1. Lay solid foundations for management and oversight

The board acknowledges that its primary role is to create and safeguard shareholder value.

The board's functions include:

Under the company's constitution, the board can delegate any of its powers to the managing director (MD). Those powers can be withdrawn, suspended or varied at any time.

The MD, CFO and the other senior executives are authorised to make the day-to -day decisions required to fulfil their roles and to achieve the company's strategic and financial objectives.

The company's senior executives report to the board each month to update it on initiatives and issues. These reports include key performance indicators, (KPIs) which are the basis of executive performance evaluations.

The full board deals with all significant matters. To assist in its deliberations, the board has established a number of committees that act primarily in a review or advisory capacity. Regional operational committees are in place and include board directors, who use their knowledge and experience to help the senior executive and his or her key management personnel address issues that may arise.

Board and Senior Executive Induction

Newly appointed board members and senior executives are given a practical induction into the group's operations, strategies and financial position through access to appropriate documentation and face-to-face discussions with existing board members and senior executives.

2. Structure the Board to add value

The board has a complementary mix of skills that provides the desired depth and experience. Currently, there are three non-executive directors (including the chairman) and one executive director, who is MD.

The MD is a board member but is not the board chairman.

The board meets monthly and on an ad hoc basis to consider time critical matters.

Directors may seek legal advice, at the company's expense, on any matter relating to the group, subject to prior notification to the chairman.

Board Composition

The directors' names and biographical details are provided in the annual report.

Remuneration and Nominations Committee Functions

Flight Centre's remuneration committee includes all board members and also serves as the company's nomination committee. As such, the remuneration committee considers (per the charter) board composition to ensure it includes the appropriate blend of skills and competencies to oversee the company. In situations where additional skills may be required, the remuneration committee establishes whether to nominate a further director.

The board evaluates its overall performance and individual directors' performance.

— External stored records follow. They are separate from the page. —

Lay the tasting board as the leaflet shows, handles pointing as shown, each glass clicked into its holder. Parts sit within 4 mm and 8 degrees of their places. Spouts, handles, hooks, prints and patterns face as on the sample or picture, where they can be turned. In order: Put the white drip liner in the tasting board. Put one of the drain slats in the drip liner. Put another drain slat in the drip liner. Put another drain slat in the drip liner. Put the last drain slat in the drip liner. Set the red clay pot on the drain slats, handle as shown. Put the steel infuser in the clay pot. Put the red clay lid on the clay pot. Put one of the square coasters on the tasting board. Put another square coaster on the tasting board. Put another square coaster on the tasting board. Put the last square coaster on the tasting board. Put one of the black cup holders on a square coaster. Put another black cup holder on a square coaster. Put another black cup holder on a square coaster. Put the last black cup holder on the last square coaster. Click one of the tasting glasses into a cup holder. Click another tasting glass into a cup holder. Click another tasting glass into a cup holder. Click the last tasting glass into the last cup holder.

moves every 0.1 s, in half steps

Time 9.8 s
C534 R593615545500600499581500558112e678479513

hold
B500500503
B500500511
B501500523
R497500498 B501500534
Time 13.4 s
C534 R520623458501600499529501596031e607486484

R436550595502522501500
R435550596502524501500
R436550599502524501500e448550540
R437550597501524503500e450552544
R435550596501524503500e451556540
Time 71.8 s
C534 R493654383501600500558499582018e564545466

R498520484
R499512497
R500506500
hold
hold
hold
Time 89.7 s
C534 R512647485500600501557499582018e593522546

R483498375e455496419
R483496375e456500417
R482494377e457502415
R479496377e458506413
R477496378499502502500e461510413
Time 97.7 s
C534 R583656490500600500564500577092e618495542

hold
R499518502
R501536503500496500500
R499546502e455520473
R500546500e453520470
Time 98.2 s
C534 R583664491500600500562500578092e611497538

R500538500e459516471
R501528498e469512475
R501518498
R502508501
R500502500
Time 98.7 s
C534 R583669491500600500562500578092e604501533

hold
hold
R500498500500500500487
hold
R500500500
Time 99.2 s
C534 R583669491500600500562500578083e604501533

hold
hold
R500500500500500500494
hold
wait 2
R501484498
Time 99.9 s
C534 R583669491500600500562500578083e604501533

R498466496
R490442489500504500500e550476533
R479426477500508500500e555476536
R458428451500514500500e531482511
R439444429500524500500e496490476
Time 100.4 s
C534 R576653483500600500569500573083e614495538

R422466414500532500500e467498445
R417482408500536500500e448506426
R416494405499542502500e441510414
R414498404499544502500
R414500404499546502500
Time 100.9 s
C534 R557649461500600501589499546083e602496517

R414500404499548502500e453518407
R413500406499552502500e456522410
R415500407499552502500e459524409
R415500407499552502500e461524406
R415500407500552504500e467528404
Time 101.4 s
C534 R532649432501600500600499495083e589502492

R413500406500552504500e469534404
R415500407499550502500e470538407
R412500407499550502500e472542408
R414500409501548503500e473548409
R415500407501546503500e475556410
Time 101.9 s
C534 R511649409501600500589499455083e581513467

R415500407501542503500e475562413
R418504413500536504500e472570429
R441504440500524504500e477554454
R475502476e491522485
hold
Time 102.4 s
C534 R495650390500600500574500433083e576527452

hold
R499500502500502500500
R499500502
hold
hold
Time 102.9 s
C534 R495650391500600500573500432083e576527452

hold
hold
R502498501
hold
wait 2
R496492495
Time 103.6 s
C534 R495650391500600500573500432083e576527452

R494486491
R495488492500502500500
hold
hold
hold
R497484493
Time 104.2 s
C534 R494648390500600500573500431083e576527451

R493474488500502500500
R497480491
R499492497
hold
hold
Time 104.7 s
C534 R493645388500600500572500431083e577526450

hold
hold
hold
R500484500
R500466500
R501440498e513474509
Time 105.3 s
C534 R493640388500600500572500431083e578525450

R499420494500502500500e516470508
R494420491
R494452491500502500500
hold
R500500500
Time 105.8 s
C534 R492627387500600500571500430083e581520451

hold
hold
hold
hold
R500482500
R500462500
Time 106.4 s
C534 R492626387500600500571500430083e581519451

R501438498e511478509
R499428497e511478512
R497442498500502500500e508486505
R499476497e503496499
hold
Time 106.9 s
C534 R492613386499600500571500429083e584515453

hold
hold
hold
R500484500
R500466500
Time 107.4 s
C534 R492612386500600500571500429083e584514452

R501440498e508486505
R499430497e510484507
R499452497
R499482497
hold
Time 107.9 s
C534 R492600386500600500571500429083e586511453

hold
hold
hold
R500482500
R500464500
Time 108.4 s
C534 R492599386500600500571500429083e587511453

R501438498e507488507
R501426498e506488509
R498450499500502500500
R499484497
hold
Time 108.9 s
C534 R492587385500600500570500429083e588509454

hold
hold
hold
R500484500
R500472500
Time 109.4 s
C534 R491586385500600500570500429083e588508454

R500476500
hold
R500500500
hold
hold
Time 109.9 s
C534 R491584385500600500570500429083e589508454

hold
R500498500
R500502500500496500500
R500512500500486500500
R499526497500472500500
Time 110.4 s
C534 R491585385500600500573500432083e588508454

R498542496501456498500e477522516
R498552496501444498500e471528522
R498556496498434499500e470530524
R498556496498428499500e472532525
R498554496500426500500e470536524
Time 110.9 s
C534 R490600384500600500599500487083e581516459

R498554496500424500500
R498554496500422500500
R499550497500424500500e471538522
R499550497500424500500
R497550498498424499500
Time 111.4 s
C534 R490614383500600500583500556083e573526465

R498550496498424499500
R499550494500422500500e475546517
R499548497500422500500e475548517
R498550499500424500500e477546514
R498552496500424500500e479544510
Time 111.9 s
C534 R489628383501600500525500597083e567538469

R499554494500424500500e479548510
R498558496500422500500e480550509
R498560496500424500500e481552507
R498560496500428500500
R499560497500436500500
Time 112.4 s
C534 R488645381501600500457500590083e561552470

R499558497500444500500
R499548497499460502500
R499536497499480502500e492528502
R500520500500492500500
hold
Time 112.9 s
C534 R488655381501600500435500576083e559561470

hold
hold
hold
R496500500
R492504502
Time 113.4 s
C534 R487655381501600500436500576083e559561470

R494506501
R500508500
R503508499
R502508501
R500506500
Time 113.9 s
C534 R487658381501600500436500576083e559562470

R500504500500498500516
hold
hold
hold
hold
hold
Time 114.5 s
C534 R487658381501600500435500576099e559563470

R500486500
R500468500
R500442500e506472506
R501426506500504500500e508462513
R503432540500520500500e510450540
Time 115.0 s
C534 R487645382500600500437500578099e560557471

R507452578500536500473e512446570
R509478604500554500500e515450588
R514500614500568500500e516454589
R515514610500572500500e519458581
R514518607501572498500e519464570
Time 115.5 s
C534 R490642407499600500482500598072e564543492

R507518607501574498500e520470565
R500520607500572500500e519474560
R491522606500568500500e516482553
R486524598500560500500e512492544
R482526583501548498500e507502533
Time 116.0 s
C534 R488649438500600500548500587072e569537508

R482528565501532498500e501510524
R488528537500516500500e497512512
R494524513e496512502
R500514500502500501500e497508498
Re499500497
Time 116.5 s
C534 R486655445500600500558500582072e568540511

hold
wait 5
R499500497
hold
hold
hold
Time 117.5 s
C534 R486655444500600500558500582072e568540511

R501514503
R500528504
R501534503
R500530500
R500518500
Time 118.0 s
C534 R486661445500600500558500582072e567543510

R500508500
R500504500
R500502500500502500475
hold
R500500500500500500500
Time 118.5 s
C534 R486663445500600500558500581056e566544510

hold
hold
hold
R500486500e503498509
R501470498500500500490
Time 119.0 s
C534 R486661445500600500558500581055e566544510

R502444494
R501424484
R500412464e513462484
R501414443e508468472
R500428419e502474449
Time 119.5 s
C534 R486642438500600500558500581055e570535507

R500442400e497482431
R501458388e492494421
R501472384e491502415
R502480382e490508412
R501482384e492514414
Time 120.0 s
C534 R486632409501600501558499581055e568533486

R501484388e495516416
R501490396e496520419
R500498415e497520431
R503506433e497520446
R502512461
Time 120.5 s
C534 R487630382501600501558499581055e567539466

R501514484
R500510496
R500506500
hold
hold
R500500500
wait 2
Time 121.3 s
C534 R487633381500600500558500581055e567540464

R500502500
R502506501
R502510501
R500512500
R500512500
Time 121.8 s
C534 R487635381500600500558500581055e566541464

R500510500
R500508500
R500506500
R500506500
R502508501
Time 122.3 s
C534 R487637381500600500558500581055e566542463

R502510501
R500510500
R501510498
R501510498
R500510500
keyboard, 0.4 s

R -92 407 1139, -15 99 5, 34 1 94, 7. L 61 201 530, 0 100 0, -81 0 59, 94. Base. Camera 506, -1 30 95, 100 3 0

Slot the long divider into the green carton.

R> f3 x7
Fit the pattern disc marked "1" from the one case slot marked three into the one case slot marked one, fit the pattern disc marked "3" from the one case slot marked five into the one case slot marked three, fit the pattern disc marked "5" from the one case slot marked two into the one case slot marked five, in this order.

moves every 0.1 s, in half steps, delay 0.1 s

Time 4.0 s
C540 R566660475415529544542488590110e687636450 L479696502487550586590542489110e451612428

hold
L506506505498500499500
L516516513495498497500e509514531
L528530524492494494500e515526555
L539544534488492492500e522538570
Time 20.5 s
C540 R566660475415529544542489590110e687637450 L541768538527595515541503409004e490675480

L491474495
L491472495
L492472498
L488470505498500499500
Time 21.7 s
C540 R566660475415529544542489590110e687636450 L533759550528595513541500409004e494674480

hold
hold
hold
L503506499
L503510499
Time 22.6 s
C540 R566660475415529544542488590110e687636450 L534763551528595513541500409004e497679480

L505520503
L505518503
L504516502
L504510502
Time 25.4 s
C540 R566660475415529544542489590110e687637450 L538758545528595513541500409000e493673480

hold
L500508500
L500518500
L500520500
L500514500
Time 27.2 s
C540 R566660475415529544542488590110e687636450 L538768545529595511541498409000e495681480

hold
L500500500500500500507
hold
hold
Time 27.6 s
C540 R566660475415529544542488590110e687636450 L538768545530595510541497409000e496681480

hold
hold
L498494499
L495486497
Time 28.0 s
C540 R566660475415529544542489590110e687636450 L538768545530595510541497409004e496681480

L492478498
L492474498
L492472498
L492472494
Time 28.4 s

Independence and Materiality

An independent director is independent of management and free of any business or other relationship that could materially interfere with the exercise of the director's unfettered and independent judgment.

Materiality is assessed on a case-by-case basis from the perspective of both the company and the director concerned.

The board believes all current non-executive directors are independent under the definition outlined in ASX Corporate Governance Principles and Recommendations. While businesses which the directors have an interest in supply product to Flight Centre, they are not of a material quantum to those businesses, nor to Flight Centre.

3. Promote Ethical & Responsible Decision Making

Flight Centre actively promotes a set of values designed to assist employees in their dealings with each other, competitors, customers and the community. These values set out standards expected of all employees. Values endorsed include: honesty, integrity, fairness and respect. These values are incorporated into the company core philosophies and are considered the equivalent of a Code of Conduct.

The board endorses Flight Centre's philosophies and they apply to all directors and employees. The philosophies require all company personnel to act with integrity and are supported by numerous policies relating to legal and ethical compliance. The philosophies are included in the annual report.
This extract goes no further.